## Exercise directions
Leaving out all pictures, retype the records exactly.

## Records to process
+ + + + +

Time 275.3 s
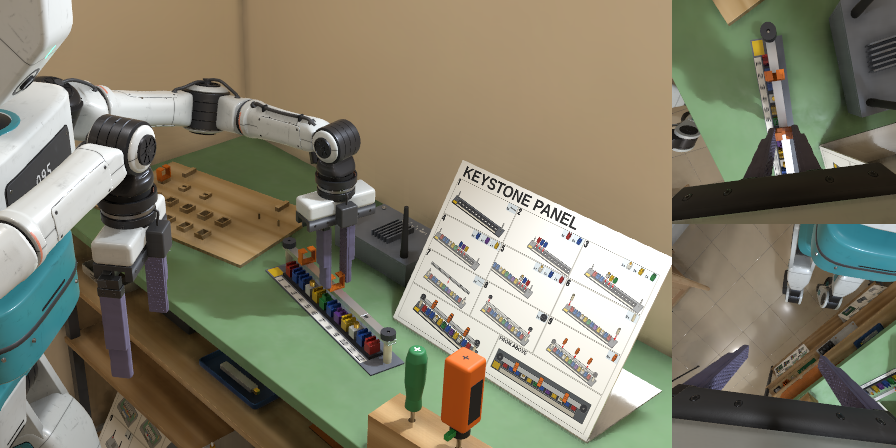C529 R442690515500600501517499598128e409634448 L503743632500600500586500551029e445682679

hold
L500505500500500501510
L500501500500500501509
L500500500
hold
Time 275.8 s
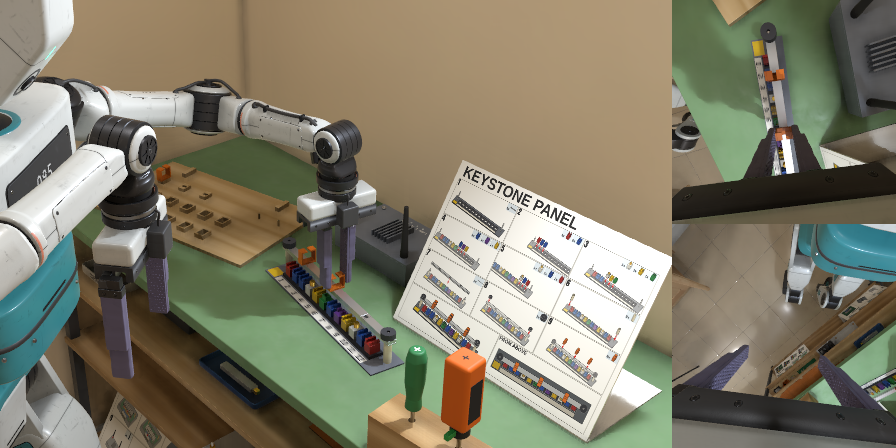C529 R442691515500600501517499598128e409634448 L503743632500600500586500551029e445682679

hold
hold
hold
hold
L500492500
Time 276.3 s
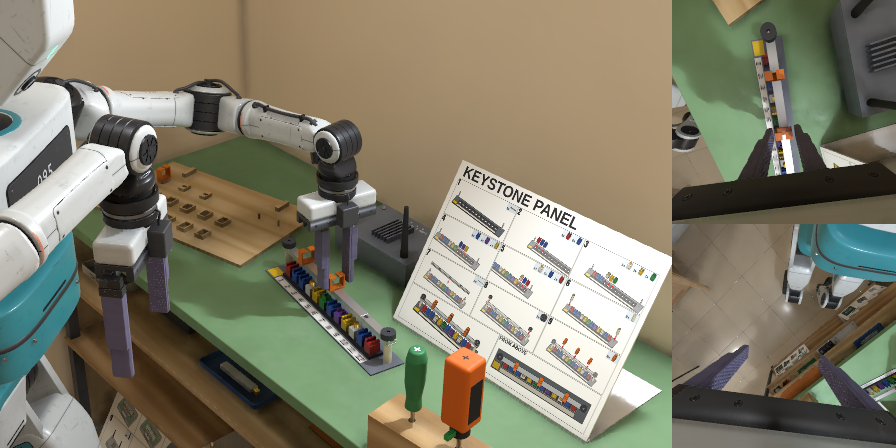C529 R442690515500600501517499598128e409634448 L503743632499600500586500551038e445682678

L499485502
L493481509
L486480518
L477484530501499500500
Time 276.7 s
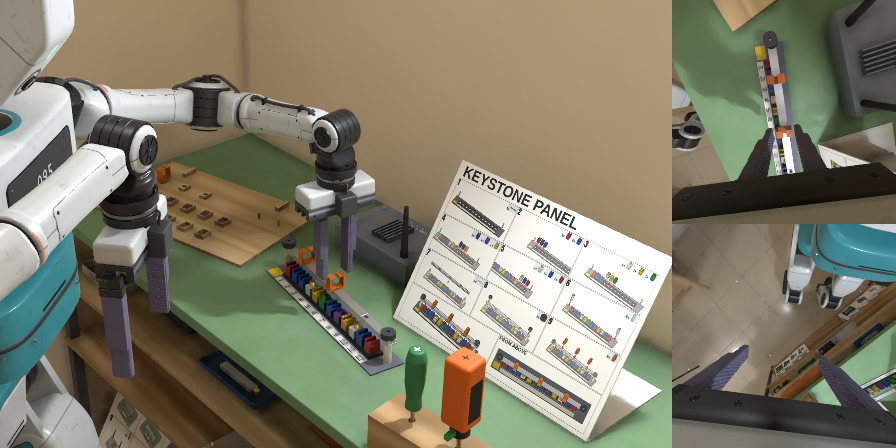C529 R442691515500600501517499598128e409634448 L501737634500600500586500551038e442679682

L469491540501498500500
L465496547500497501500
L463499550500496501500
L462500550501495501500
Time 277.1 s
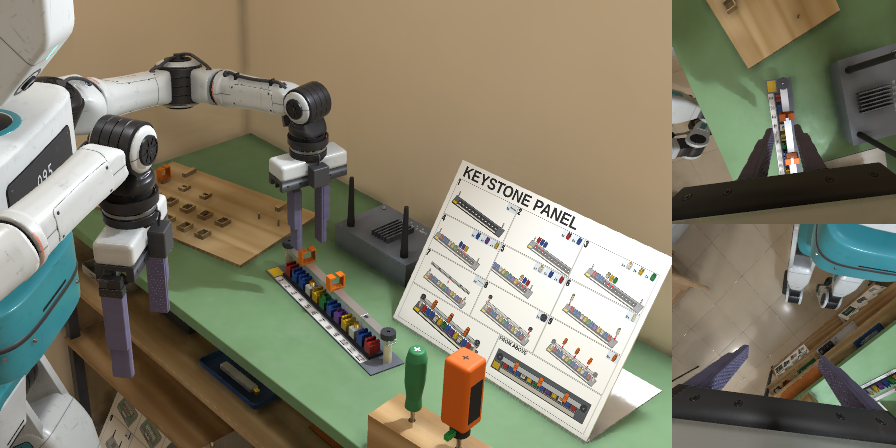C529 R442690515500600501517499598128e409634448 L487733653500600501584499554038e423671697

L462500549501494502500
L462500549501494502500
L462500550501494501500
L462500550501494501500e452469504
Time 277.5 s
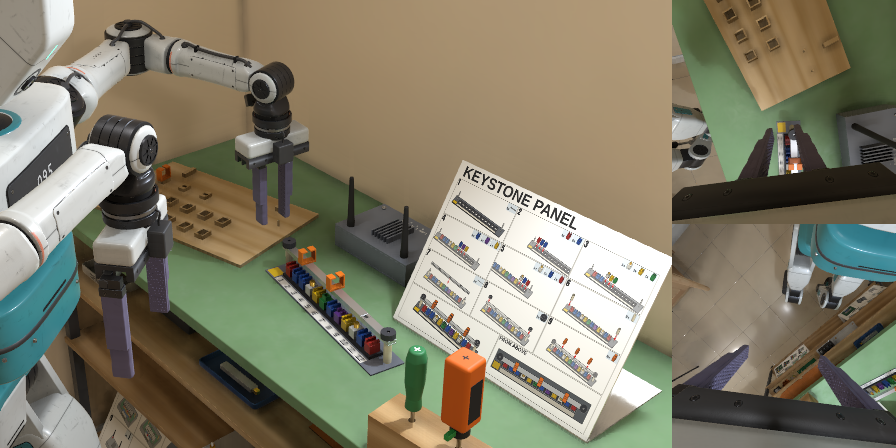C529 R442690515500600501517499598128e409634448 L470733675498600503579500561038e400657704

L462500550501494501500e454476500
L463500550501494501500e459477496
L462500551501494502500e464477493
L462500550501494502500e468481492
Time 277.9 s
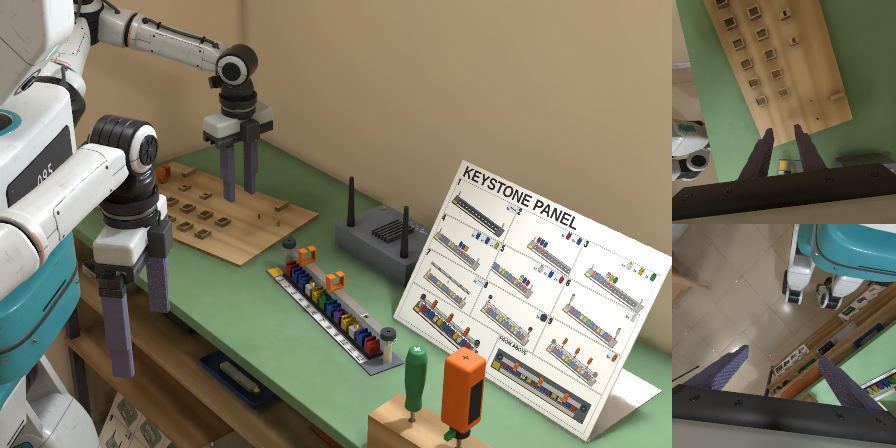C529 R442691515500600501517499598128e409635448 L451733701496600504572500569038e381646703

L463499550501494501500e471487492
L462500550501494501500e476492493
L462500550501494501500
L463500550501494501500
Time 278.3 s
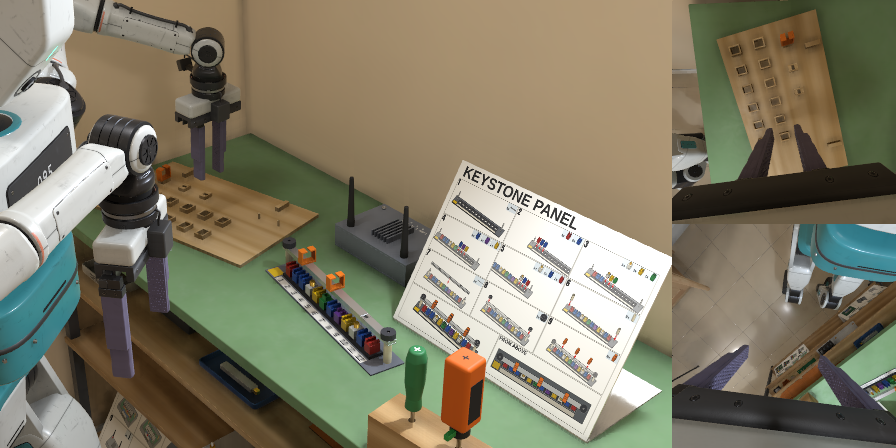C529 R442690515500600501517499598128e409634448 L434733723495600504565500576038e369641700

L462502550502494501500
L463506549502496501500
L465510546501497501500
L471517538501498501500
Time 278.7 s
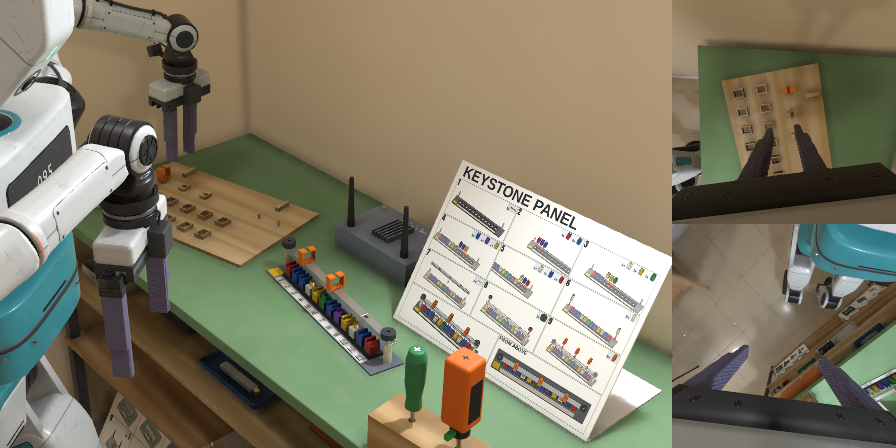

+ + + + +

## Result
Time 275.3 s
C529 R442690515500600501517499598128e409634448 L503743632500600500586500551029e445682679

hold
L500505500500500501510
L500501500500500501509
L500500500
hold
Time 275.8 s
C529 R442691515500600501517499598128e409634448 L503743632500600500586500551029e445682679

hold
hold
hold
hold
L500492500
Time 276.3 s
C529 R442690515500600501517499598128e409634448 L503743632499600500586500551038e445682678

L499485502
L493481509
L486480518
L477484530501499500500
Time 276.7 s
C529 R442691515500600501517499598128e409634448 L501737634500600500586500551038e442679682

L469491540501498500500
L465496547500497501500
L463499550500496501500
L462500550501495501500
Time 277.1 s
C529 R442690515500600501517499598128e409634448 L487733653500600501584499554038e423671697

L462500549501494502500
L462500549501494502500
L462500550501494501500
L462500550501494501500e452469504
Time 277.5 s
C529 R442690515500600501517499598128e409634448 L470733675498600503579500561038e400657704

L462500550501494501500e454476500
L463500550501494501500e459477496
L462500551501494502500e464477493
L462500550501494502500e468481492
Time 277.9 s
C529 R442691515500600501517499598128e409635448 L451733701496600504572500569038e381646703

L463499550501494501500e471487492
L462500550501494501500e476492493
L462500550501494501500
L463500550501494501500
Time 278.3 s
C529 R442690515500600501517499598128e409634448 L434733723495600504565500576038e369641700

L462502550502494501500
L463506549502496501500
L465510546501497501500
L471517538501498501500
Time 278.7 s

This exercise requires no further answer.